Hermione was the only person in the world who truly made Harry feel like a hero. With everyone else, he always felt like a sham: like they expected more of him than he could ever hope to deliver. But when Hermione told him that she believed in him, Harry found it possible to believe in himself. The trust and friendship always evident in Hermione's eyes when she looked at him had given him the courage to do everything that everyone else had always expected of him. When had that stopped? When had Hermione's eyes changed? When had Harry stopped being her hero? And when the hell had Malfoy, of all people, started filling that role?
"Alright, Malfoy," she answered softly. Draco stepped closer, putting his hand on her chin so he could turn her face to the light. It took all of Harry's considerable self-control not to knock it away.
"Liar," Malfoy said softly, spotting the tears swimming in her eyes. "You're not alright."
"I will be," she answered with another weak attempt at a smile. "Soon."

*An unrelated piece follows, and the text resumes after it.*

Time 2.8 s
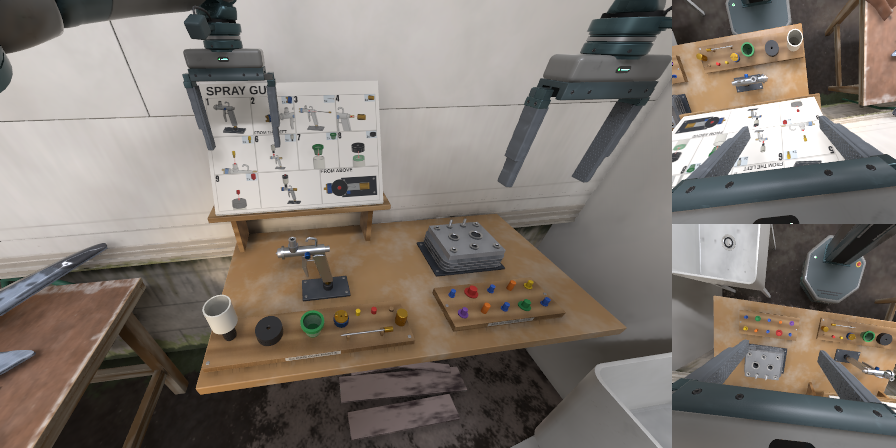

"Of course you will be!" Malfoy replied, unaware that Harry was mentally listing all the different curses he could use to make Malfoy's hand rot away. "I'll be there to make sure. Come on, I'll walk you back to our rooms."
"Hermione, wait!" Harry pleaded, grabbing for her wrist again. "I… I just wanted to talk to you."
"Go ahead and keep talking, if you want," Malfoy sneered in reply. "We just won't be listening." And with that, he extracted Hermione's hand from Harry's grip and led her away. Harry's eyes followed her until she disappeared around the turn of the corridor. Hermione didn't look back.